Da Vinitaly Banfi lancia “Sanguis Jovis”, centro di ricerca e formazione sul Sangiovese. Un modello multidisciplinare unico in Italia, aperto a tutto il territorio di Montalcino e a chiunque lavori sul vitigno rosso più coltivato in Italia. L’obbiettivo del progetto, coordinato dal professor Attilio Scienza, è quello di accrescere e diffondere la cultura del Sangiovese, per contribuire a dare a Montalcino un ulteriore fattore di posizionamento distintivo nel mondo del vino, sia a livello internazionale che nazionale.

L’obbiettivo è quello di accrescere e diffondere la cultura di questo vitigno, per contribuire a dare a Montalcino un ulteriore, e innovativo, fattore di posizionamento distintivo nel mondo del vino, sia a livello internazionale che nazionale. Presidente di “Sanguis Jovis” è il professor Attilio Scienza, professore di enologia all’Università di Milano, direttore scientifico il professor Alberto Mattiacci della Sapienza di Roma, entrambi membri del Comitato Scientifico della Fondazione Banfi, presieduta da Rodolfo Maralli.

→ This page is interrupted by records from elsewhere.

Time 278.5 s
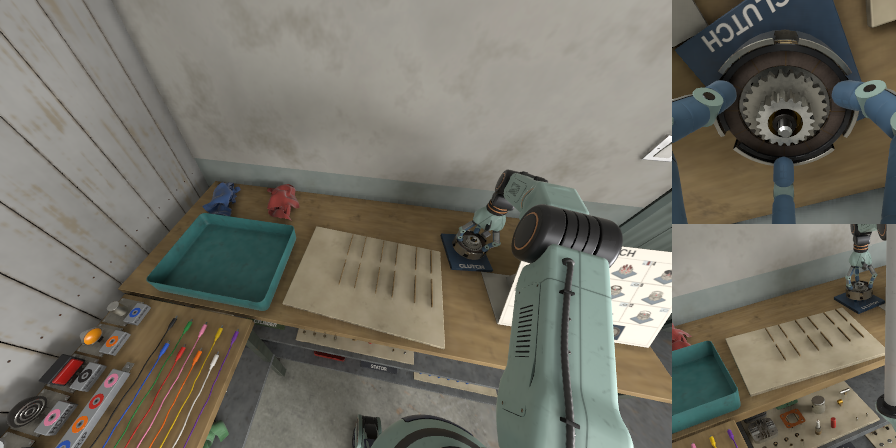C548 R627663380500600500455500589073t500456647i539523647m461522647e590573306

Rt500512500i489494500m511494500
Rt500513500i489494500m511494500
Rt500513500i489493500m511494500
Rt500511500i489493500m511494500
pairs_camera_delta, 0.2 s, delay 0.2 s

“L’attività di sperimentazione di Banfi viene da lontano - spiega il professor Scienza - ciò che è un po’ mancata è stata la comunicazione. Questa iniziativa è quindi importante, come importante è il suo protagonista. Il Sangiovese è un vitigno che ha viaggiato. In Francia, per la precisione in Corsica, si chiama Nelluccio ed è usato per i rosati. Le sue origini sono campano-calabre e come tutti i grandi vitigni ha lasciato figli nelle migliori zone: in Puglia il Sussumaniello, in Calabria il Gaglioppo, nell’Etna il Nerello. Si tratta di un vitigno difficile - continua Scienza - incapace di dare buoni risultati fuori dal suo habitat più vocato. Gli esperimenti in Australia e in California hanno fatto dato risultati piuttosto deludenti. Solo in Toscana riesce a dare il meglio di se stesso. In altre parole - afferma il docente dell’Università di Milano - il suo comportamento è opposto a quello, per esempio, del Cabernet che ormai non ha più identità territoriale in Francia, perché riesce ad esprimersi in modo molto buono anche in molte altre parti del mondo. Insomma - conclude Scienza - il Sangiovese ha le sue radici in Toscana e lì resteranno”.

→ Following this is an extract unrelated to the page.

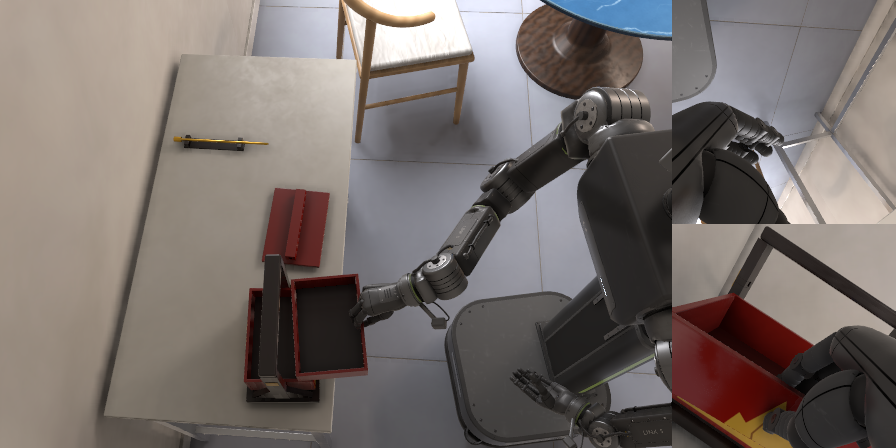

“È un progetto multidisciplinare - spiega il professor Mattiacci - un contenitore capace di mettere a contatto giovani laureati con figure operative del mondo del vino e con ricercatori, per costruire un lavoro mirato che produrrà contenuti editoriali (diffusi dal sito www.fondazionebanfi.it) e una “Summer School” dal titolo “Sangiovese 4.0, innovazione scientifica e culturale per il Sangiovese nel mondo”, che partirà il prossimo settembre. Si tratta, in accordo con la cultura imprenditoriale americana, di una “restituzione al territorio” per permettere a tutte le imprese di Montalcino di crescere ulteriormente”.

Il programma del centro si muoverà su tre linee di attività complementari che sono la ricerca scientifica, con l’ideazione e la conduzione di progetti sperimentali; l’alta formazione, con corsi e seminari finalizzati a formare una nuova cultura del vino, indirizzati sia a giovani neolaureati che a persone già impiegate nel settore; la comunicazione della conoscenza, attraverso materiali divulgativi.

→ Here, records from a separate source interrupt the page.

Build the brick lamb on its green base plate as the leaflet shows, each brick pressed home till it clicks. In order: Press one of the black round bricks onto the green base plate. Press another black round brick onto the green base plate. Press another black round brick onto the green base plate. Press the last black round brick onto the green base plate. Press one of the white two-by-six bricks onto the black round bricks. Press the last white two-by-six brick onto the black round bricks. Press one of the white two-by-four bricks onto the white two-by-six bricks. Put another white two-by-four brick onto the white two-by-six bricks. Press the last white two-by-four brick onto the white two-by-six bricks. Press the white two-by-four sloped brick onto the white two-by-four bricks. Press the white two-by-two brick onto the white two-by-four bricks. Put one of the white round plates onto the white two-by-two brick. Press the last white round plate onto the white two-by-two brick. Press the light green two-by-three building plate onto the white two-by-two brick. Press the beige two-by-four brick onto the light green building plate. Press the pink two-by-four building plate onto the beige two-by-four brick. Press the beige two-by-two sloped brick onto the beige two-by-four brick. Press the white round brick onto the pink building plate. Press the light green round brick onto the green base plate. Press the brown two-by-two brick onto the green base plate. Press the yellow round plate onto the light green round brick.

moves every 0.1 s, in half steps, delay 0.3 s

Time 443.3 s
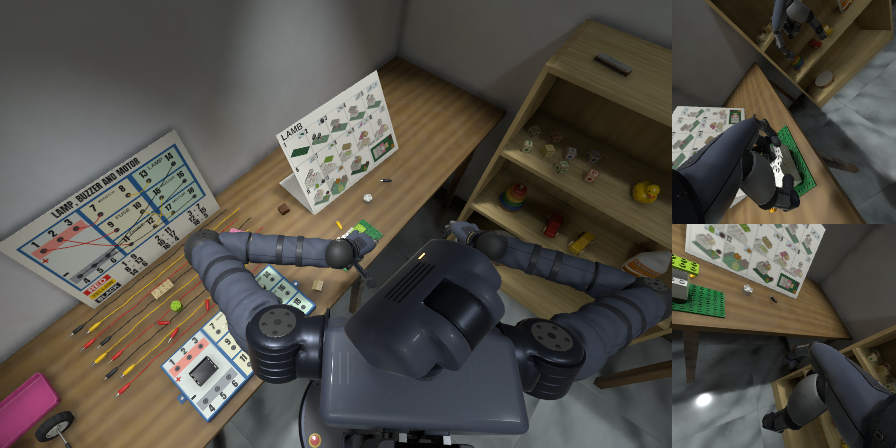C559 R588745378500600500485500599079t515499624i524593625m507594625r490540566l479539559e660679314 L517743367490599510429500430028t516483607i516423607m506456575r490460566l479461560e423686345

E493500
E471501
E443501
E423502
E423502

“I progetti della Fondazione sono rimasti un po’ dormienti - spiega il Presidente della Fondazione Banfi Rodolfo Maralli - e “Sanguis Jovinis” rappresenta non soltanto un rilancio della Fondazione ma del territorio di Montalcino. Montalcino è famoso nel mondo per merito di un vitigno il Sangiovese, che però non è poi così conosciuto. Noi vogliamo ricucire questo gap e abbiamo messo su un pole di studiosi con la Fondazione a fare un po’ da strumento legislativo per portare in porto questo progetto, sperando anche di attrarre finanziamenti pubblici, comunitari, privati, perché è un progetto in cui crediamo molto. E crediamo molto nella formazione di nuove generazioni di tecnici, studiosi, e manager - conclude Maralli - per un territorio come quello di Montalcino e magari crei un effetto domino anche per le altre zone ad alta vocazione viticola dell’Italia”.